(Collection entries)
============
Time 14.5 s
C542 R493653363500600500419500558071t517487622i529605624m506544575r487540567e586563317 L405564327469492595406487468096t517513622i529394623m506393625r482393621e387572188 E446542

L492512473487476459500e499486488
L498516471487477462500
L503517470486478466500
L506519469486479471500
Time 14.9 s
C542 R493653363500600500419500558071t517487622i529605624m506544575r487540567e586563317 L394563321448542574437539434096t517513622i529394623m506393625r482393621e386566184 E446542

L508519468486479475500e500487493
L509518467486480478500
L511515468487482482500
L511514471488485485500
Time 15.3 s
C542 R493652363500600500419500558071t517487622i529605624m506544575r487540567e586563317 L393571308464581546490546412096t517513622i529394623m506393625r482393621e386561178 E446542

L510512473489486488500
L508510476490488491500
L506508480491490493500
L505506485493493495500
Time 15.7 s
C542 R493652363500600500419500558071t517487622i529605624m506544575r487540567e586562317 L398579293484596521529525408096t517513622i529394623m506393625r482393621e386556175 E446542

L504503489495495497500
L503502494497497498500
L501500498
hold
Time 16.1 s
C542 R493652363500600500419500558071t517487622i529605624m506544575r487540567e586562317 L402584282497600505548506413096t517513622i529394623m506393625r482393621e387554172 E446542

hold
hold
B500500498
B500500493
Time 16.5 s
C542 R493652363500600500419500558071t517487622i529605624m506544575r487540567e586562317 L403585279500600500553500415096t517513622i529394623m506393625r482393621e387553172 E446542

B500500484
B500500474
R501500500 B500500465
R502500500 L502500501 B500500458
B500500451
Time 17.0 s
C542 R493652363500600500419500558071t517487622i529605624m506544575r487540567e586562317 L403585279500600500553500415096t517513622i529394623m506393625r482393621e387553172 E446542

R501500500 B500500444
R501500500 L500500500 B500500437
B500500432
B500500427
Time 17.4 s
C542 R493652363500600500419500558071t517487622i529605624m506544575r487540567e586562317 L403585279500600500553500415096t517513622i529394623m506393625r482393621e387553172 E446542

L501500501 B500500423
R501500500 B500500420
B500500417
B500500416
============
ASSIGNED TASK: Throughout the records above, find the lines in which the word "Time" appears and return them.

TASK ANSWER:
Time 14.5 s
Time 14.9 s
Time 15.3 s
Time 15.7 s
Time 16.1 s
Time 16.5 s
Time 17.0 s
Time 17.4 s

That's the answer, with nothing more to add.